As the World Wide Web is increasingly popular, numerous copies of the same documents can be generated and spread very easily. A large amount of redundant web documents may cause severe problems for search engines: more space is needed to store the web documents; more time is needed for indexing; and the search results are less useful to users due to the large amount of redundant information. Sometimes it also causes problems that are related to copyright or intellectual property right. Thus, researches on detecting near-duplicate documents have gained attention in IR, WWW, digital libraries, and other related areas [1, 2, 3, 4]. The definition of “near-duplicate” is documents that differ only slightly in content [4]: such as one document is a modification of the other via insertion, deletion or replacement of some terms. A near-duplicates detection algorithm compares two documents mainly based on syntactic similarity. For all the web documents, some prior treatment is necessary since they are usually very noisy. We need to extract the main content of a web document by removing html tags, navigation links, advertisements, and so on. The similarity of two documents can be calculated by comparing how many words or sentences are the same in one way or another. If the similarity between the two documents is greater than a given threshold, then we may regard them as near-duplicates. Although quite a few methods for detecting near-duplicate documents have been proposed, it is still a challenge to have one that is both effective and efficient. One DEXA 2015. © Springer-Verlag Berlin Heidelberg 2011

very efficient method was proposed by Wang and Chang in [4]. They take the number of terms in a sentence as the surrogate of that sentence. Thus each sentence is represented as a number. Two sentences are assumed to be identical if they have the same number of terms. In order to calculate the similarity of two documents, they use a fixsized sliding window to decide how many sentences in the documents are to be compared. Obviously one problem of this method is its effectiveness since the number of terms in a sentence is not accurate enough to distinguish a sentence from others. Another problem is that using a fixed-size window is not able to find all possible matches unless the window is large enough to map the whole document. Effectiveness of the method is therefore further affected. However, using the number of terms in a sentence can be a good starting point, and errors in detection can be reduced by a few measures implemented at a relatively low cost. In this piece of work, we also apply the same feature (number of terms in the sentence) for the matching of a sequence of sentences.

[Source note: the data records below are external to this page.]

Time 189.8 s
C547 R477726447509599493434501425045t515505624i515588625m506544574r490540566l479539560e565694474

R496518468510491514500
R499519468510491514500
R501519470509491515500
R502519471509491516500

Specifically, we apply three measures to make the detection very effective and efficient:  Instead of using fix-sized sliding windows, we use a suffix tree to compare two documents. By using a suffix tree we are able to find all possible pairs of identical sentences. This is good for improving effectiveness of the detection process. The detection process is also very efficient;  To further mitigate the problem of relatively low accuracy caused by using the number of terms in a sentence as the only factor, we add a simple validation process after sentence sequence match, e.g., by comparing a few terms at particular positions in all the sentences involved. Our experiment shows that these measures work and the proposed method is efficient and effective. Thus we believe the method has good potential to be used in practice. The remainder of this paper is structured as follows: in Section 2, we describe some related work. Section 3 details the near-duplicate document detecting method including all the components. Section 4 presents the experimental results. Conclusions are provided in Section 5.

2

RELATED WORK

Near-duplicate document detection can be used in different situations such as in Web search engines for duplicates removal [10, 11] or in digital libraries for document versioning and plagiarism detection [9, 12]. Two pieces of earliest work are from Garcia-Molina and his colleagues [5, 12]. Another early piece of work is done by Broder [1]. Broder used shingles to represent documents. A shingle is basically an n-gram of terms and a document is composed of a series of n-grams. For two documents, if they share more shingles, then they bear more similarity. However, it is a tedious task to compare all possible pairs of shingles between two documents, especially long ones. In Broder’s work, not all shingles, but

only a subset of them are considered and the hash function is used for speeding up the comparison process. SCAM [5] takes the bag-of-words approach. It uses word as the unit of chunking to represent documents and stores chunks in the inverted index structure [14]. In [5], the Relative Frequency Model (RFM) is proposed for detecting overlap between two documents. RFM is different from the traditional Vector Space Model (VSM) [13]. Chowdhury et al. proposed a method, I-Match, by using statistics of the whole collection [2]. It ignores very infrequent terms or very common terms according to the IDF value of the collection. SpotSigs [19] is one form of n-gram. But instead of using a fixed number of n terms, SpotSigs divides a sentence into short chains of adjacent content terms by using stopwords as separators. According to [19], Performance of SpotSigs is affected significantly by the stopwords used. Lin et al. [3] proposed a supervised learning algorithm to detect near-duplicates using sentence-level features. A support vector machine (SVM) is adopted to learn a discriminate function from a training pattern set to calculate the similarity degree between any pair of documents. Zhang et al. [6] presented an efficient algorithm for detecting partial-duplicates. This approach was explored with MapReduce [7] which was a framework for largescale distributed computing and sequence matching algorithm. Wang and Chang [4, 8] proposed a method that takes the number of terms in a sentence as the surrogate of that sentence, and then using a sliding window to compare two documents by a certain number of sentences inside the window. The size of the sliding window and the number of sentences that each time the sliding window moves forward affect the performance. Therefore, they empirically investigate many different combinations. Similar to Wang and Chang’s work, we use the same feature as they do. Apart from that, we made significant contributions in several different ways as mentioned at the end of Section 1. These measures ensure our method work efficiently and effectively at the same time.

3

PROPOSED APPROACH

Depending on the format of documents, some pre-processing is usually necessary before we can use a near-duplicate document detection method. In the following, we assume that all the documents have been treated properly and are ready for use as pure textual documents. The pseudo-code of our near-duplicate document detection method SL+ST (Sentence Length + Suffix Tree [15, 16]) working with two documents is shown in Figure 1. If we need to do it with a collection of documents, then the extension is straightforward by comparing all different pairs.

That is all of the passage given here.